If a pin or any object is floating in water a force is needed to pull the pin away from the water in addition to gravity. My problem is that surface tension is something which makes the object float rather than attracting it. So why should it result in a force that resists the object being pulled away from water?

  • $\begingroup$ if you like the answer you should check it to reward the answerer, v on the left, and /or +1 $\endgroup$ – anna v May 9 '18 at 15:36
  • $\begingroup$ @annav I wanted to at least upvote the answer. But then I didn't have sufficient amount of reputation. I didn't tick it as I wanted more discussion. So everyone can get some more knowledge. $\endgroup$ – TIME RUB May 10 '18 at 1:14

Surface tension means that it costs energy to increase the surface area of the liquid. The energy changes by $\Delta E = \sigma \Delta A$ for a small change $\Delta A$ in the surface area and $\sigma$ is the surface tension of the liquid.
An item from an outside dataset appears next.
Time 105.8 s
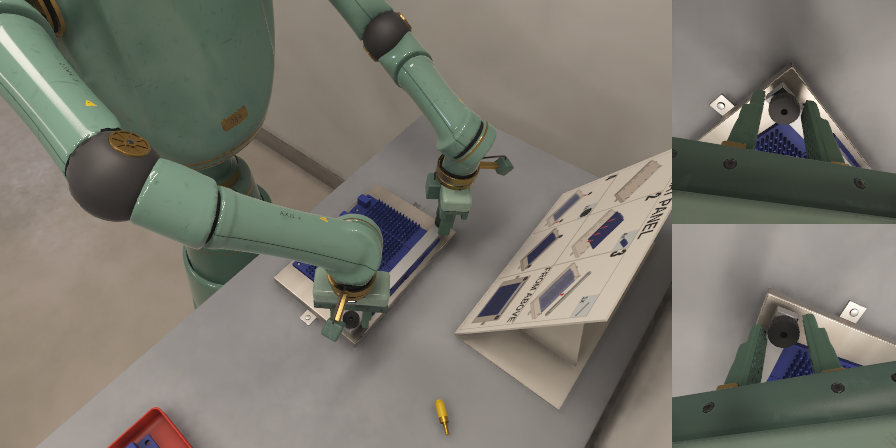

This equation explains both why surface tension can let objects float and why surface tension implies there is a force when we pull the object away from the liquid. The additional ingredient is that the water-air contact line "sticks" to the object and, depending on the material and the object's surface texture, prefers to form a certain angle to the object's surface.

When we pull the object away from the water we deform the water and at some point we will increase its surface area, which requires us to perform work as per the equation and this means we must exert a force along some length to provide this energy. It will be directed downwards since the surface area increases as we pull the object out.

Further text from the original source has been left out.